There are even more creative applications of RDD. A recent study argued that individual neurons might employ a form of this technique to estimate their causal effect on behavior7. It remains to be seen whether the predictions of this theory are true, but it is wonderful to see such unbridled creativity directed at solving important problems.
As with any technique, the conclusions are only as good as the assumptions. This talk from Andrew Gelman provides a humorous but horrifying example of when RDD goes wrong. I recommend watching the video and listening to his reasoning, which highlights the importance of domain-specific expertise (and a bit of common sense).
- Mehran, Roxana, George D. Dangas, and Steven D. Weisbord. “Contrast-associated acute kidney injury.” New England Journal of Medicine 380.22 (2019): 2146-2155.
- Goulden, Robert, et al. “Association of Intravenous Radiocontrast With Kidney Function: A Regression Discontinuity Analysis.” JAMA Internal Medicine (2021).
- Marinescu, Ioana E., Patrick N. Lawlor, and Konrad P. Kording. “Quasi-experimental causality in neuroscience and behavioural research.” Nature human behaviour 2.12 (2018): 891-898.
- American College of Radiology Appropriateness Criteria.

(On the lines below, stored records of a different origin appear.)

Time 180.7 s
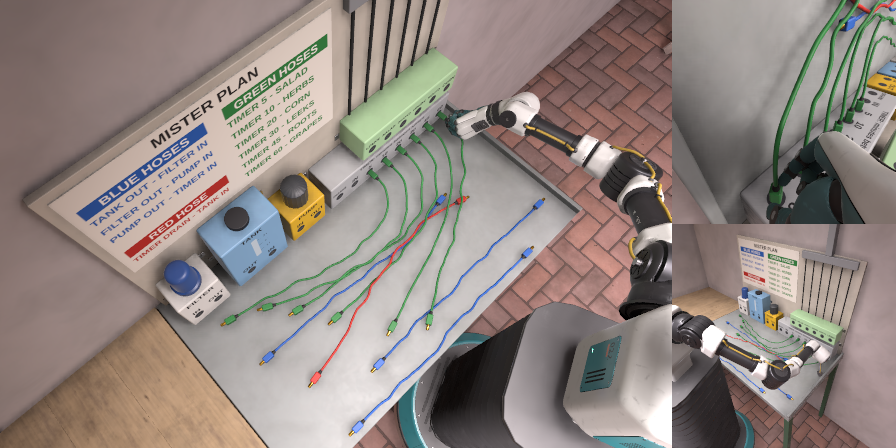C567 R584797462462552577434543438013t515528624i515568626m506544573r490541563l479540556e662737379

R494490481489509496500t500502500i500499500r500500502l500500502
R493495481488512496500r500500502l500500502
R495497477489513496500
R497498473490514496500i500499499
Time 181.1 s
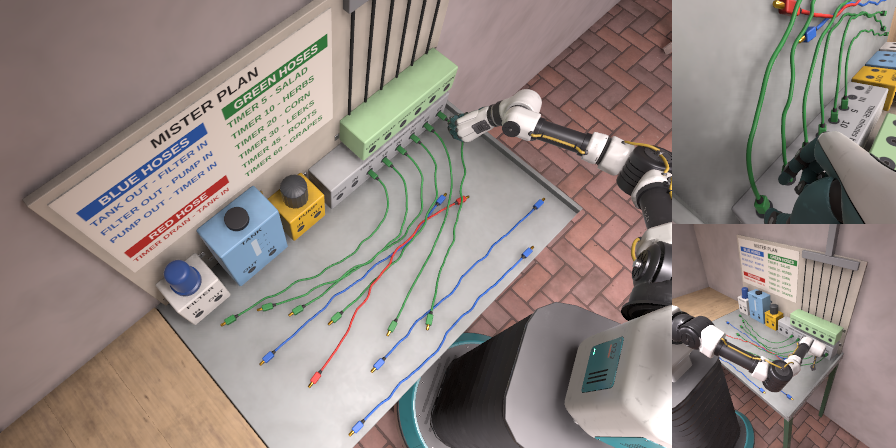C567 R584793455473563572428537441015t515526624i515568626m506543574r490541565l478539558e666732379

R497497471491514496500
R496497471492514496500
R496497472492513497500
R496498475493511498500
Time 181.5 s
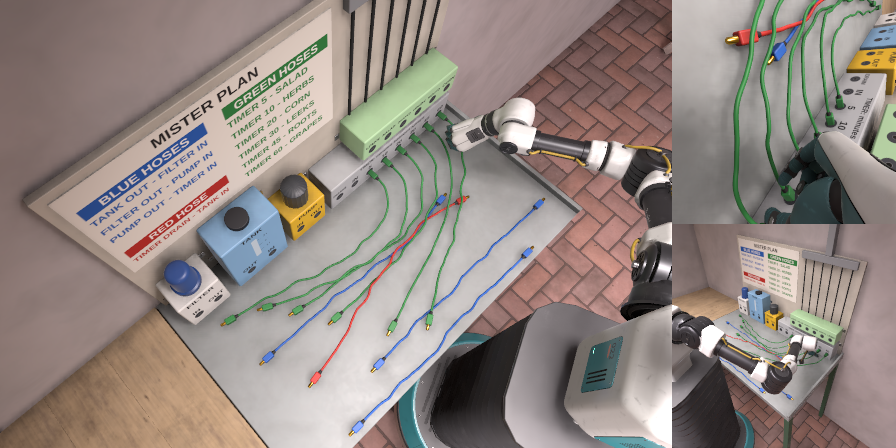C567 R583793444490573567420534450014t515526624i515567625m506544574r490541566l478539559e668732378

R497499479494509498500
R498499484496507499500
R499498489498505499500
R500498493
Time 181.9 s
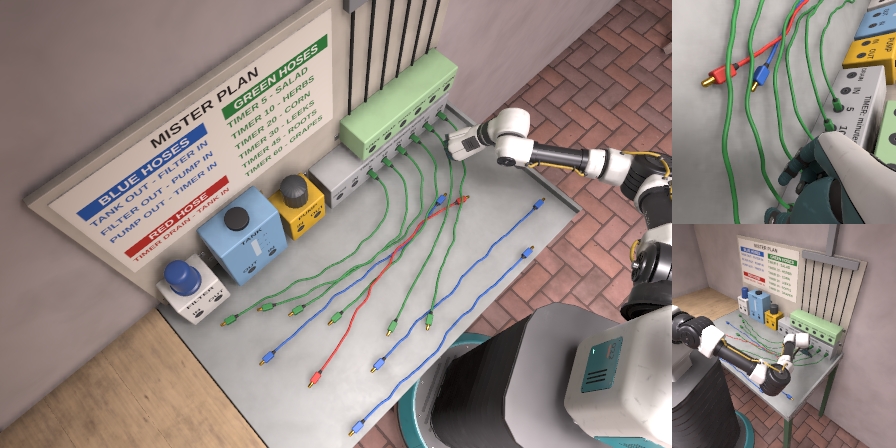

Suspected Pulmonary Embolism: Variant 2. https://acsearch.acr.org/docs/69404/Narrative/
- Sekhri, Sheetal. “Prestige matters: Wage premium and value addition in elite colleges.” American Economic Journal: Applied Economics 12.3 (2020): 207-25.
- Marinescu, Ioana Elena, Sofia Triantafillou, and Konrad Kording. “Regression discontinuity threshold optimization.” Available at SSRN 3333334 (2019).
- Lansdell, Benjamin James, and Konrad Paul Kording. “Neural spiking for causal inference.” bioRxiv (2019): 253351.
- Chen, Yuyu, et al. “Evidence on the impact of sustained exposure to air pollution on life expectancy from China’s Huai River policy.” Proceedings of the National Academy of Sciences 110.32 (2013): 12936-12941.